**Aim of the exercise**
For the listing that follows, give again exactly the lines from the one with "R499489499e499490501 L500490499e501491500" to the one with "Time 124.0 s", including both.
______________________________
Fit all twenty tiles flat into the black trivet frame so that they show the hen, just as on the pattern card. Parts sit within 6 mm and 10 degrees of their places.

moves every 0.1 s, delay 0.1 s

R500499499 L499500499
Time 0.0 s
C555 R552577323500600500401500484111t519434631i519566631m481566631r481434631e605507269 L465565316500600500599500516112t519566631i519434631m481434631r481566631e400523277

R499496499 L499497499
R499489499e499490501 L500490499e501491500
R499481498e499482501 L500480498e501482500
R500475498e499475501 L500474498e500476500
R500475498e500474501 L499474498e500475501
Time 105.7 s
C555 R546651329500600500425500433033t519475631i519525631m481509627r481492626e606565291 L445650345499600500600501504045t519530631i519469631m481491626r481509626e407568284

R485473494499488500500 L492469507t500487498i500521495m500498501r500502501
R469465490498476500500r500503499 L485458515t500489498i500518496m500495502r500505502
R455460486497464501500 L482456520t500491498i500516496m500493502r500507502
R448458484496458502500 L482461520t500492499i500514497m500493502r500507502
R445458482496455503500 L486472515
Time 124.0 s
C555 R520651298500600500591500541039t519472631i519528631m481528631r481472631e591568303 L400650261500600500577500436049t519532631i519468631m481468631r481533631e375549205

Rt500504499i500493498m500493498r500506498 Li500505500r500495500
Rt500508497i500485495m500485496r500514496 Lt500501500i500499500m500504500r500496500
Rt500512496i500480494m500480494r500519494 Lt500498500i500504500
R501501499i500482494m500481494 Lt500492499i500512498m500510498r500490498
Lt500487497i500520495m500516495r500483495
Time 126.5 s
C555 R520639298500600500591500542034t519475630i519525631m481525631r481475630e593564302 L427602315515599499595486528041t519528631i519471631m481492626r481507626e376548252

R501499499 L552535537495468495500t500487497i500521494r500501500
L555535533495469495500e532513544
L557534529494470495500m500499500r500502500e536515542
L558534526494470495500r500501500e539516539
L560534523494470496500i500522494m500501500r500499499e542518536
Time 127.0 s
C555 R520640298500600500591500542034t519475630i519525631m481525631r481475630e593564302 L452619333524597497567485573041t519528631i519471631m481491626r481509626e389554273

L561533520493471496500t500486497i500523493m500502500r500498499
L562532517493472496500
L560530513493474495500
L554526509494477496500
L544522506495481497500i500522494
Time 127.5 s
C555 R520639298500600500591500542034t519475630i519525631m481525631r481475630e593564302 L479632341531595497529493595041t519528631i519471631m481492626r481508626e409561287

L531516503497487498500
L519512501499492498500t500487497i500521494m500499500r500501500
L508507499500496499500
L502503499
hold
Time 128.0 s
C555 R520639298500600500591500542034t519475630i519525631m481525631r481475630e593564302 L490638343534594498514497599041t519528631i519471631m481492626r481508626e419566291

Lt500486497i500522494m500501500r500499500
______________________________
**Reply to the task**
R499489499e499490501 L500490499e501491500
R499481498e499482501 L500480498e501482500
R500475498e499475501 L500474498e500476500
R500475498e500474501 L499474498e500475501
Time 105.7 s
C555 R546651329500600500425500433033t519475631i519525631m481509627r481492626e606565291 L445650345499600500600501504045t519530631i519469631m481491626r481509626e407568284

R485473494499488500500 L492469507t500487498i500521495m500498501r500502501
R469465490498476500500r500503499 L485458515t500489498i500518496m500495502r500505502
R455460486497464501500 L482456520t500491498i500516496m500493502r500507502
R448458484496458502500 L482461520t500492499i500514497m500493502r500507502
R445458482496455503500 L486472515
Time 124.0 s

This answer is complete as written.